Ion Channels

“Ion Channels and the Award of the Nobel Prize to Sakmann and Neher”

(from The Biotech/Life Sciences Portal Baden-Wurttemberg)

Ion channels control fundamental life processes. Defects in their function play a major role in many diseases. Their importance as targets for production of new drugs is continuously increasing. The patch clamp method of Sakmann and Neher, a technology which enables the examination of individual ion channels, was honored with a Nobel Prize and has resulted in the foundation of molecular electrophysiology as a recognized science.

The rapid transfer of signals between nerve and muscle cells occurs through the alteration of the electrical potential of the cell membrane. The potential is altered by sodium, potassium, calcium or chloride ions, which establish a gradient across the cell membrane, passing through the membrane. At the beginning of the 1970s, research, particularly that of Bernard Katz and Ricardo Miledi at the University College London, led to the general assumption that discrete pore-like ion channels were integral parts of the electrical conductibility of biological membranes. However, there was no direct evidence for the actual existence of such ion channels.

Current flow through the individual ion channels in a muscle fiber. From B. Sakmann: Nobel Lecture, December 9, 1992.

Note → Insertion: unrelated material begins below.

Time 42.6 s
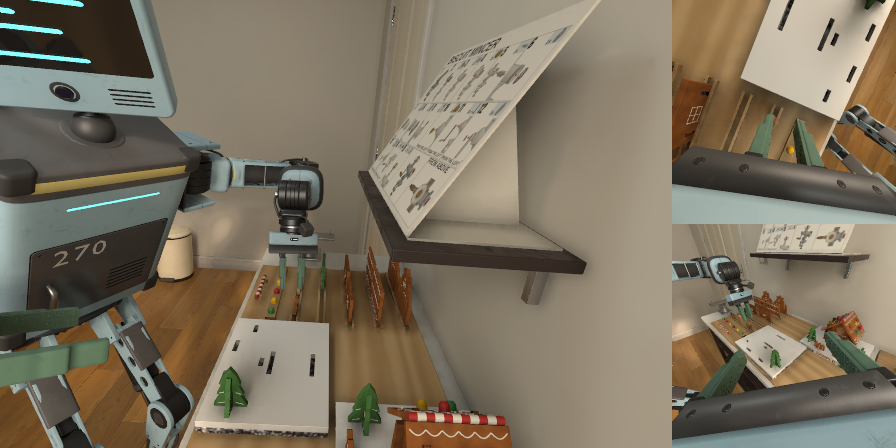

Only after Erwin Neher and Bert Sakmann developed the “patch clamp method” was the existence of ion channels ever proven. With this method, the ionic current is measured on a tiny membrane patch to which a predetermined voltage-clamp is applied. This patch is only a few square micrometers in size and contains a single ion channel. When the current is measured, abrupt, short-term jolts can be observed: The channel opens, ions flow through it and transfer electrical charges from one side of the membrane to the other. Then the channel closes again. Currents of a few pico Ampere (billionth Ampere) can be measured within as little as one millisecond. An extremely sensitive experimental set-up is required for doing so.

After numerous futile experiments and constant improvements, Neher and Sakmann finally succeeded in 1976 to measure the ionic current of single channels in the cell membrane of a muscle fiber. The patch clamp measurement apparatus used to provide evidence of the existence of ion channels was developed at the Max Planck Institute for Biophysical Chemistry in Göttingen and can today be viewed in the German Museum in Bonn. This experimental set-up led to the foundation of molecular electrophysiology as a recognized science.

The patch clamp principle

myopulse Patch clamp apparatus with which Sakmann and Neher were able to measure the ionic current through single membrane channels in 1976. Source: German Museum, Bonn.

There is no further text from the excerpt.